渋谷センター街を歩いていた20人の10代に「20歳(20代)になったらしてみたいこと」を聞いたところ、意外に多かったのが「結婚」という回答で、男女2人ずついた。現在14歳のアイちゃんは、「結婚したいから早く20代になりたい。もう相手もいる」と言う。同じく「結婚」と答えた16歳のユウタくんは「1回はしてみたいから」という理由で、まるで今から離婚することまで考えているようだった。中には「子供を作りたいから」(ユウスケくん・16歳)と答えた10代男子もいた。そのほかには「一人暮らし」「パチンコ」「留学」などといった回答があった中、16歳のトモアキくんの回答は「カリスマ美容師」。やはり、20代=社会人として、働く自分をイメージしているのだろう。ただし、「特になし」と答えた10代も6人と多かった。20代になった自分に対して希望を持てないでいるのだろうか。もしくは、10代と20代の自分に大して差がないと考えているのかもしれない。

「20歳に早くなりたいか、なりたくないか」について聞くと、「早くなりたい」と答えた10代は20人中8人、「なりたくない」が12人だった。「早くなりたい」と答えた子の理由は「結婚したいから」(アイちゃん・16歳、レイちゃん・19歳)、「大人な感じがするから」(アイちゃん・19歳)、「今より何かできそうな気がするから」(ダイスケくん・16歳)など。一方、「20歳になりたくない」と答えた子のうち、女子の理由は「20代になったら現実見なきゃいけないから、ずっと10代でいたい」(チヒロちゃん・13歳)、「若い方がいい」(チカちゃん・18歳)、「歳を取りたくない」(ユミちゃん・17歳)といった加齢に対する否定的な考えが多く、男子の場合は「国民年金を払いたくない」(ユウタくん・16歳)、「20代は忙しそう。働きたくない」(ユウスケくん・16歳)など、社会人になることへの不安が目立った。
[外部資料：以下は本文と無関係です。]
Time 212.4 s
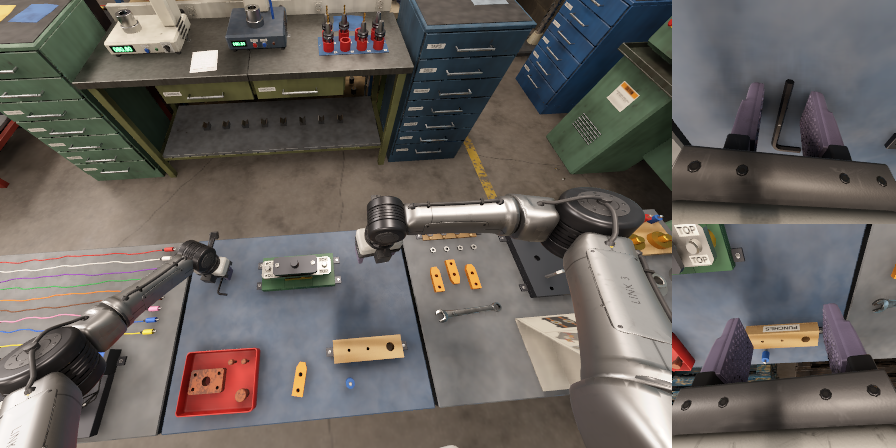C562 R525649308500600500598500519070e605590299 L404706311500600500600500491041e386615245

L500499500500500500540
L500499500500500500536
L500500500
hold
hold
男子は8人中過半数以上の5人が「早く20代になりたい」と答えているのに対し、女子は12人中3人で、男子の方が早く20代になりたいと思う傾向にあると言える。

国民年金の義務や選挙権などについては、女子の場合「よくわかんないけど、気にしてない」(マリコちゃん・18歳)、「面倒臭い」(アイちゃん・19歳)、「考えたことない」(ユミちゃん・17歳)という回答が多かった。反面、男子の中には「税金とか年金とか払うのは嫌だけど、選挙は行きたい。楽しそうだから」(リョウくん・16歳)という子もいた。16歳のタクヤくんは「酒やタバコは今でもやろうと思えばできるし、高校生活に比べて20代の環境は彼女作るのとかキビシそうだから、20歳にはなりたくない。でも、選挙は行ってみたいと思う」と言う。

20歳に早くなりたいという子よりも、なりたくないという子の方が圧倒的に多く、特に女子の場合は「10代の今が楽しい」という思いが強いようだ。背景には、20歳になったら10代の時のような馬鹿はできない、という自覚を持っているからなのだろうか。しかし10代男子の場合は「早く一人前に見られたい」という思いから、10代のうちに20代になることを具体的にイメージしている。いずれにしても、20歳になったら今とは違って現実的にならなければいけない、という認識が強いために、限られた10代の時期を謳歌している様子が伺える。